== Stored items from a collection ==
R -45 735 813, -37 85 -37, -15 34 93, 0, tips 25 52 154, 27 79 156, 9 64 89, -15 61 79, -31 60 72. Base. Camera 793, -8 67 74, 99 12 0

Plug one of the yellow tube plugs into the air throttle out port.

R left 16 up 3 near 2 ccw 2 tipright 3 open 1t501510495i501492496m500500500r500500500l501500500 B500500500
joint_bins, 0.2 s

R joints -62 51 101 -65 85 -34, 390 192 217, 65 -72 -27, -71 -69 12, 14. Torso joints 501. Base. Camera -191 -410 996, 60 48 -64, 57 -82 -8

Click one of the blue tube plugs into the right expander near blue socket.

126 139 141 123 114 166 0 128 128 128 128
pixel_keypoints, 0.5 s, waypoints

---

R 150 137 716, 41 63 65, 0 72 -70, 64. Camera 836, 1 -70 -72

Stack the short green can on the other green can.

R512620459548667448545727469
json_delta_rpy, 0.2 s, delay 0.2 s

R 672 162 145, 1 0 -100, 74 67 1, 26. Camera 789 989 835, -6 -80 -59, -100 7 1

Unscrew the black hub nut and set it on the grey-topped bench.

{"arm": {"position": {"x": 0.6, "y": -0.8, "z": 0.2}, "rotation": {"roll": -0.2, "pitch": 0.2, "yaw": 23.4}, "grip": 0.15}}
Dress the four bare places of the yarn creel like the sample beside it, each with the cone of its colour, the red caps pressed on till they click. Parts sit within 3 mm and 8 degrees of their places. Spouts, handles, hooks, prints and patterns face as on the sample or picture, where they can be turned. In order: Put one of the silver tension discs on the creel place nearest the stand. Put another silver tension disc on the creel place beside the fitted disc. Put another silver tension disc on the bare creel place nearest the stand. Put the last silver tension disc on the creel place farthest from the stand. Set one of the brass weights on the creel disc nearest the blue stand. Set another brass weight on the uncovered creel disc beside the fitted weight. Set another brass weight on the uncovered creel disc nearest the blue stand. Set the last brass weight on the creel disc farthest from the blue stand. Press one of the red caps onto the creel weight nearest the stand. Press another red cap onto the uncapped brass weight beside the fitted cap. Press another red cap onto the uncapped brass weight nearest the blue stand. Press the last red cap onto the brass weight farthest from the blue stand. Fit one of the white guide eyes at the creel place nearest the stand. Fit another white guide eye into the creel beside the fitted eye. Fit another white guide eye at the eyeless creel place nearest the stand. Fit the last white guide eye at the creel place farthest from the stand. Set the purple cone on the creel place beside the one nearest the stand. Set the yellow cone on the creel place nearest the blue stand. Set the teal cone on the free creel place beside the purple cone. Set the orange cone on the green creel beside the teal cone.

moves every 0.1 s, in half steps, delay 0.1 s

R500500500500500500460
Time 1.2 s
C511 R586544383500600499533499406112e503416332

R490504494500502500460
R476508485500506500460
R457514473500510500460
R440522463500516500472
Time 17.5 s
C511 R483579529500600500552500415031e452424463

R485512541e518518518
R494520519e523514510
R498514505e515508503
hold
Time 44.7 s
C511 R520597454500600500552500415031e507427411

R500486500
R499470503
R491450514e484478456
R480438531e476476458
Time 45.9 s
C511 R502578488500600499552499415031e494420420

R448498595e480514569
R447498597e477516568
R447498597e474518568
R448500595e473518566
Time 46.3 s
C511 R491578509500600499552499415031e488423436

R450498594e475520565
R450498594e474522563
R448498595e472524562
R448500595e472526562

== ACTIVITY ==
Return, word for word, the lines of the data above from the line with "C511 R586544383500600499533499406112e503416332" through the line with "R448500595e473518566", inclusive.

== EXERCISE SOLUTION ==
C511 R586544383500600499533499406112e503416332

R490504494500502500460
R476508485500506500460
R457514473500510500460
R440522463500516500472
Time 17.5 s
C511 R483579529500600500552500415031e452424463

R485512541e518518518
R494520519e523514510
R498514505e515508503
hold
Time 44.7 s
C511 R520597454500600500552500415031e507427411

R500486500
R499470503
R491450514e484478456
R480438531e476476458
Time 45.9 s
C511 R502578488500600499552499415031e494420420

R448498595e480514569
R447498597e477516568
R447498597e474518568
R448500595e473518566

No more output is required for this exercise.